Потом, как хорошо воспитанный пес, знающий, что после еды полезно пить, Мутон, покончив с супом, направился к своей лоханке.
Он не успел обмакнуть в нее язык, как я закричал:
— Мишель!
Явился Мишель.
— Вы звали меня? — осведомился он.
— Да, друг мой; вы можете отвести Мутона к Шалламелю: я увидел то, что хотел увидеть.
Мишель просунул голову в окошко конюшни, освободившееся, как только я от него отошел.
— Что вы же хотели увидеть?
— Я хотел увидеть, станет ли Мутон есть, станет ли пить; Мутон пил и ел, и я доволен.
— Так! — сказал, Мишель. — Не боялись ли вы взбеситься?
— Ну, Мишель…
— О, если господин этого боялся, так я знаю отличное средство против бешенства.

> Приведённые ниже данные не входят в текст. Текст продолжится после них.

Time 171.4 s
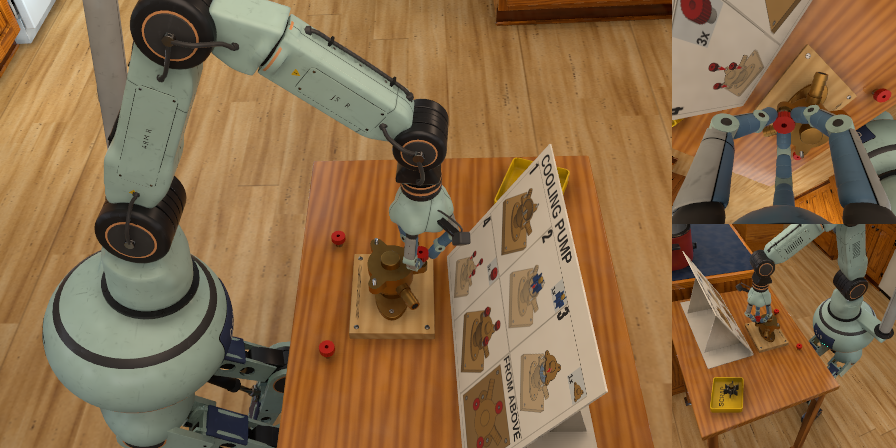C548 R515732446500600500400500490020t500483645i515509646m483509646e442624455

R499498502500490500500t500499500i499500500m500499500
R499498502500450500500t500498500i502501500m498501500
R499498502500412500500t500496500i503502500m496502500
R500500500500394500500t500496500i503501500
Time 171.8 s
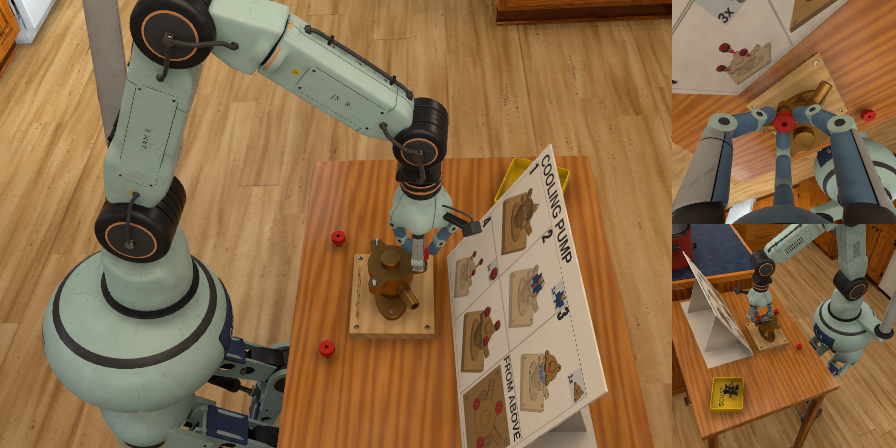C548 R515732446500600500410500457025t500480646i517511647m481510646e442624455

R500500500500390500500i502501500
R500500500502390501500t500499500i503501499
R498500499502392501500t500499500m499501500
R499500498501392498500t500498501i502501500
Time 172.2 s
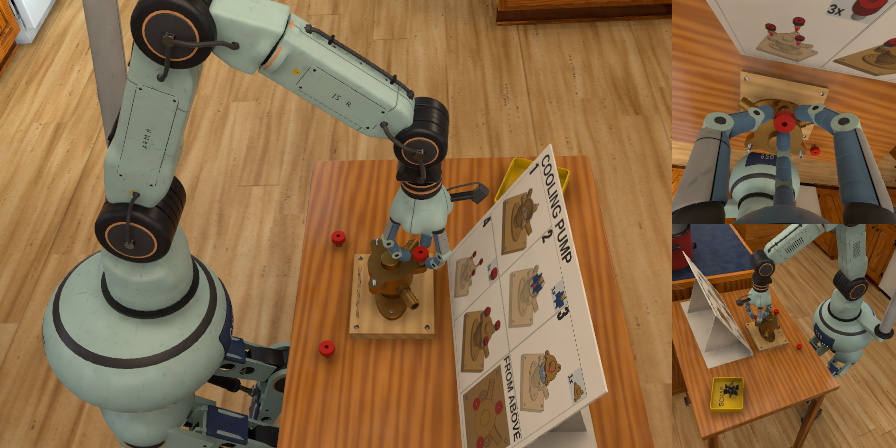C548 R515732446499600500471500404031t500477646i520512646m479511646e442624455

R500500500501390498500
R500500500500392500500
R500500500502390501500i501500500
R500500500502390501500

Для начала вы берете куриный помет, кладете его в молоко и оставляете киснуть; потом прибавляете полстакана конской мочи…
— Простите, Мишель, ваше лекарство для внутреннего употребления или для наружного?
— Не понимаю.
— Я спрашиваю вас о том, растираются им или глотают.
— Его глотают, сударь; но я не назвал вам и половины его составных частей.
— Я услышал достаточно, Мишель; раз я больше не боюсь заболеть бешенством, я не нанесу ущерба вашему средству.
— И все же сударь, для большей безопасности…
— Мишель, уведите Мутона.
— Ну, иди сюда, разбойник! — позвал пса Мишель.
И он увел Мутона, удалившегося своей ленивой походкой, которой изменил всего лишь раз — для того, чтобы схватить меня за горло.
Мишель вернулся через четверть часа.
— Вы не спешили, — заметил я.
— Еще бы, — ответил Мишель. — Господин Шалламель не хотел его брать назад.
— И почему же он не хотел его брать?
— Кажется, хозяин отделался от этого пса, потому что он кусался.
— Ну, что ж, Мишель, когда увидите Шалламеля, вы его поблагодарите особенно усердно, не так ли?